To differentiate between experimental and theoretical probability in the context of Pashmina flipping a double-sided coin, let's define both concepts:
-
Theoretical Probability: This is what you expect to happen in a perfectly controlled scenario based on known principles. For a fair double-sided coin, the theoretical probability of getting heads (P(heads)) is calculated as follows:
\[ P(\text{heads}) = \frac{\text{Number of favorable outcomes}}{\text{Total number of possible outcomes}} = \frac{1}{2} \]
So, the theoretical probability of landing on heads is \( \frac{1}{2} \).
-
Experimental Probability: This is based on actual experiments or observations. In Pashmina's case, she flipped the coin 20 times and got heads 15 times. The experimental probability (P_exp) of getting heads based on her experiment would be calculated as:
\[ P_{\text{exp}}(\text{heads}) = \frac{\text{Number of heads observed}}{\text{Total number of flips}} = \frac{15}{20} = \frac{3}{4} \]
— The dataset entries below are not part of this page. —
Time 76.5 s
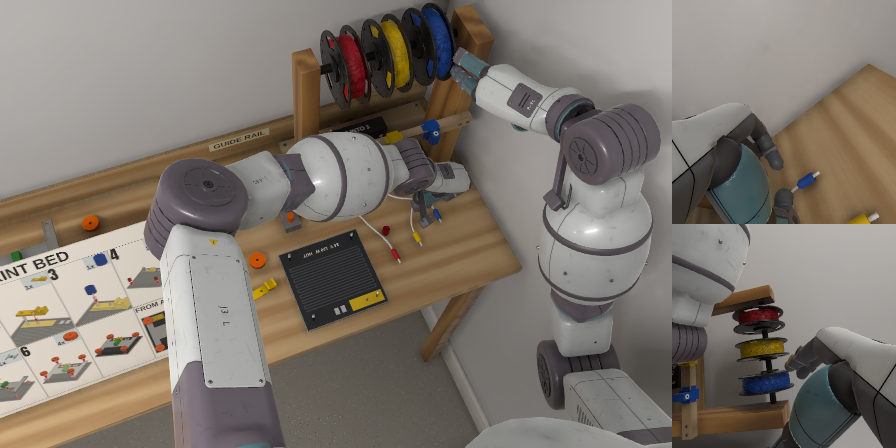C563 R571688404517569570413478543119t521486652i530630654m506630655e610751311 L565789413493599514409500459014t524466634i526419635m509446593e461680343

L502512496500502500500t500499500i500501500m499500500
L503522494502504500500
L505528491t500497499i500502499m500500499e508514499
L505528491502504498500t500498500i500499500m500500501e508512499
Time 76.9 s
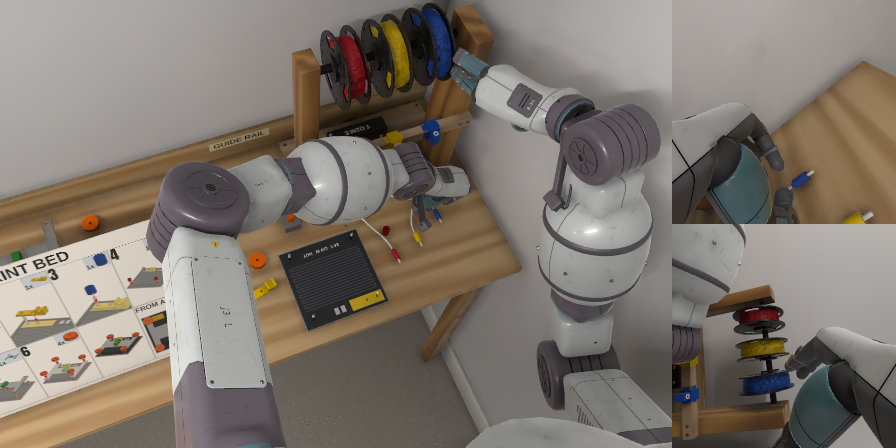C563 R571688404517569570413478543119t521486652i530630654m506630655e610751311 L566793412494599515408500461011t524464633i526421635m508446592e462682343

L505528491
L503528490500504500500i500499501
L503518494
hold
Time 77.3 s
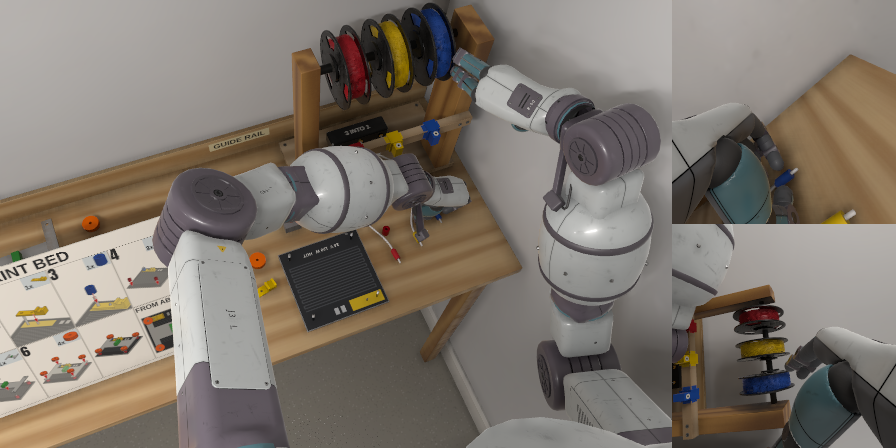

So, to directly answer your question: the theoretical probability of the coin landing on heads is \( \frac{1}{2} \).
From the options you provided:
- \( \frac{1}{2} \) is the theoretical probability.
- \( \frac{3}{4} \) is the experimental probability derived from her flips.
Thus, the theoretical probability that it will land on heads is \( \frac{1}{2} \).